Позвав Антона, Мирославцев приказал готовить себе постель и ходил задумчиво по комнате взад и вперед. Но не заботы по делам занимали его: они были такого рода, что несколько дней довольно было для их окончания; его занимала разлука с молодой женой, которую любил страстно и с которой еще ни разу не расставался в продолжение восьми месяцев, прошедших со дня их свадьбы. «Что-то делает она теперь, — думал он, — так ли ей скучно, как мне, на этом несносном новоселье; но неделя, и я полечу опять домой — вот одна мысль, которая может быть утешением». Он еще мечтал, еще уносился своей пламенной чистой душой к оставленному им другу, как опять в передней комнате послышался чей-то голос, опять без доклада отворилась дверь, и перед ним остановился посреди комнаты видный, прекрасной наружности мужчина, с усами, в черной венгерке, смотря на него с улыбкой, такими глазами, какими обыкновенно спрашивают: «Узнаешь ли меня?»

— Если не обманываюсь, — сказал Мирославцев, — то вижу полковника Зарайского.

— Он и есть, мой задушевный друг, — вскричал приветливый гость, бросившись к нему на шею, — сколько лет не видались мы?
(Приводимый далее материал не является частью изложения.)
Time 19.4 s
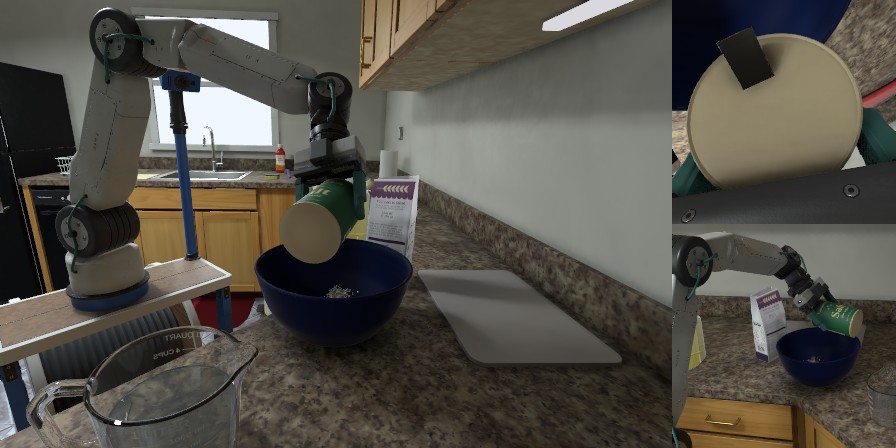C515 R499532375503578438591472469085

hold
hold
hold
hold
Сколько воды утекло с того времени, как мы вместе рубили турков?

— Ты здесь старожил, — сказал Мирославцев довольно холодно, в сравнении с тем восторгом, в каком блистало перед ним лицо Зарайского, — я слышал, что ты нажил, пополам с грехом, прекрасное состояние — да?

— Что ты хочешь сказать, мой ангел, — воскликнул полковник, — то ли, что я проучил здесь многих глупцов? Но, милый друг, верь моей чести, — продолжал он голосом благородной самоуверенности, — что я играл самой чистой игрой, что обыграло моих новичков прямое счастие, которого я избранный сын, еще и поныне. Кто ж себе враг, жизнь моя; ужели твоя благородная душа может укорить меня в этом? Нет, Мирославцев, совесть Зарайского, хотя, без сомнения, не столь чиста перед глазами Неба, как твоя, но она чиста: бог и честь моя тебе порукою. Я играю; все знают, что я играю, все знают, что мне проигрывают; многие клевещут на мое счастие, и все-таки играют со мной — этого уже довольно, чтоб меня оправдать. Впрочем, разве и я не проигрывал? Душа моя, милый Мирославцев, ты счастлив, что не играешь; за то ты тот же ангел в глазах людей, как и перед богом; начни играть, выиграй — и прослывешь тотчас обманщиком, как слывут пролазами, искателями, бездельниками, а часто и дураками, необыкновенные счастливцы по службе. От злого языка, мой друг, не спасет тебя ни чистая совесть, ни твоя ангельская скромность — ничто в мире. Ну, поговорим что-нибудь близкое к сердцу, — продолжал Зарайский, — ты женат, мой друг, поздравляю тебя, счастливец; а я все еще сирота в мире, так и боюсь, что стукнет сорок, а я еще в холостяках… Старый холостяк, вывеска развратной жизни… Фи! Сам на себя досадую, душа моя, но что делать, надобно было прежде устроить дела; вот теперь я почти готов, надобно бросить игру, пора. Счастие может изменить, и все пойдет на ветер.

— Дело, — сказал Мирославцев, — приезжай в Петербург, мы тебя женим, но признаюсь, Зарайский, сомневаюсь: вряд ли ты когда-нибудь женишься.

— Я тебе прощаю, мой друг, ты меня лет шесть не видал, ты судишь обо мне старым числом. Что же ты скажешь, если я уже влюблен, и влюблен третий год? Друг мой, тебе одному открою: я уже обручен. Земное небо и мне разверзается; ах, Мирославцев, я испытал наконец, что стоит влюбиться, чтоб увидеть все ничтожество холостой жизни; стоит влюбиться, чтоб добродетель вступила в святые права свои, иногда попираемые вольнодумством и суетностью.